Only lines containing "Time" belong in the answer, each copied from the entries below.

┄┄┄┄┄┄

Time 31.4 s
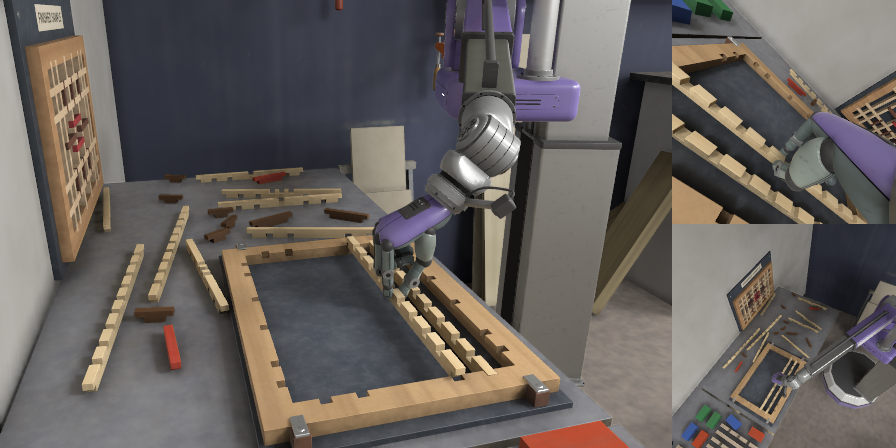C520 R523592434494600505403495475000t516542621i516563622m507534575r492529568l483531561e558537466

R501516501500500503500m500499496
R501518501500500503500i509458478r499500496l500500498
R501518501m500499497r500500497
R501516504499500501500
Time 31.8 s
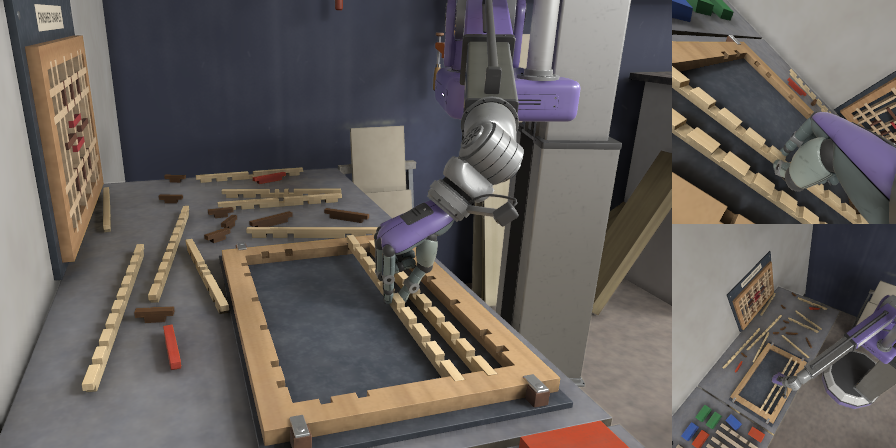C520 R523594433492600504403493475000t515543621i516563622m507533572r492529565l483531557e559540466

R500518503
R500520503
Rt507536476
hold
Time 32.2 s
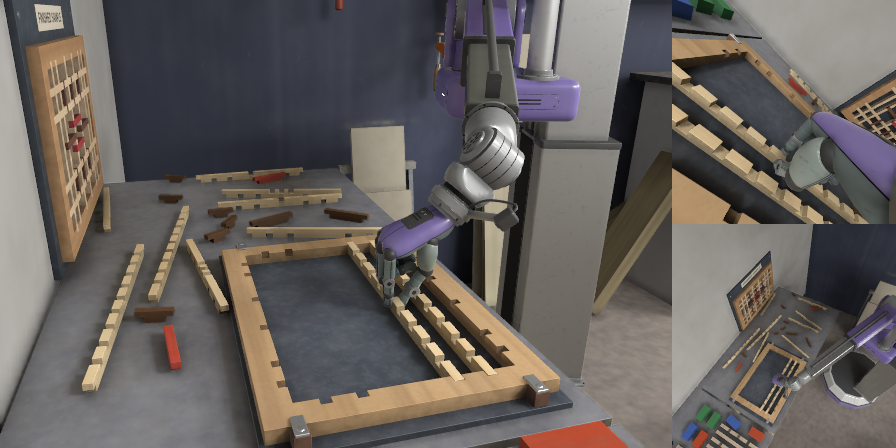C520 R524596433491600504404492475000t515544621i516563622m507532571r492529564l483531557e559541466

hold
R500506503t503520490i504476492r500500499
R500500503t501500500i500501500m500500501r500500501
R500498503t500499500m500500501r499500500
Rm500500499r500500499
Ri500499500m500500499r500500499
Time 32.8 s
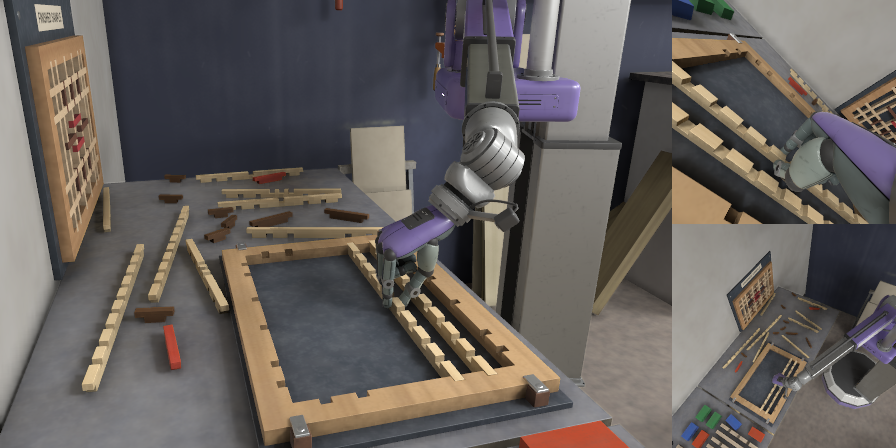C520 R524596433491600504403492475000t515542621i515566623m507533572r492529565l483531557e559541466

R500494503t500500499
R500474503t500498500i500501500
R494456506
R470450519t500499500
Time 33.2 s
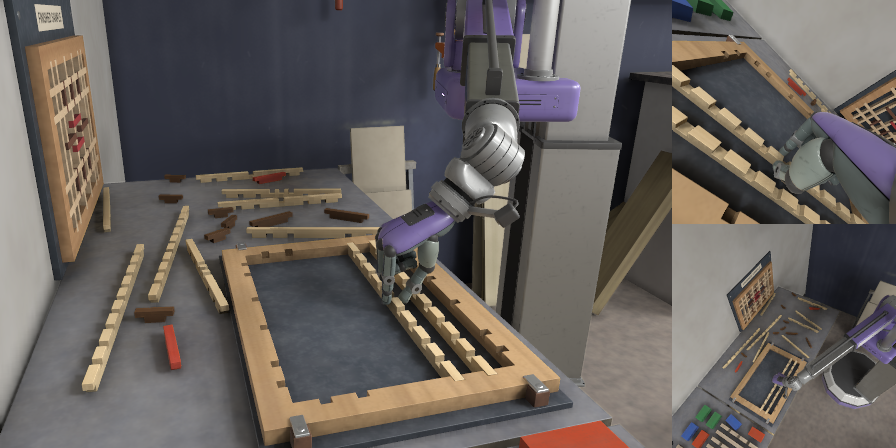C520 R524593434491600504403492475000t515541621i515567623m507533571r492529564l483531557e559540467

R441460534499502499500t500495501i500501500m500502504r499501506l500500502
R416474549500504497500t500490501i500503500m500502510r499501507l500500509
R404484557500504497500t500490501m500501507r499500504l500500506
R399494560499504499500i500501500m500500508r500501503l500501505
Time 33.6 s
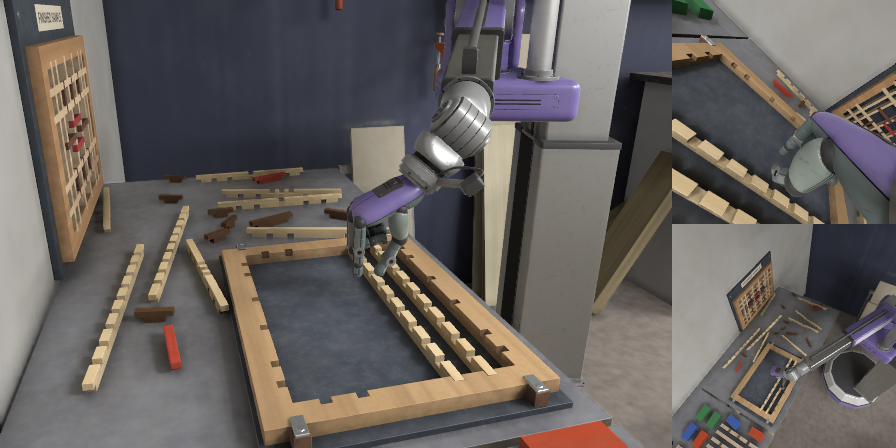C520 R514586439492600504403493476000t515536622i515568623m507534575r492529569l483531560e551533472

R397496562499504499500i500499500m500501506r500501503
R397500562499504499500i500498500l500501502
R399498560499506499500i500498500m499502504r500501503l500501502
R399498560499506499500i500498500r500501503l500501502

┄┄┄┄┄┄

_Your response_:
Time 31.4 s
Time 31.8 s
Time 32.2 s
Time 32.8 s
Time 33.2 s
Time 33.6 s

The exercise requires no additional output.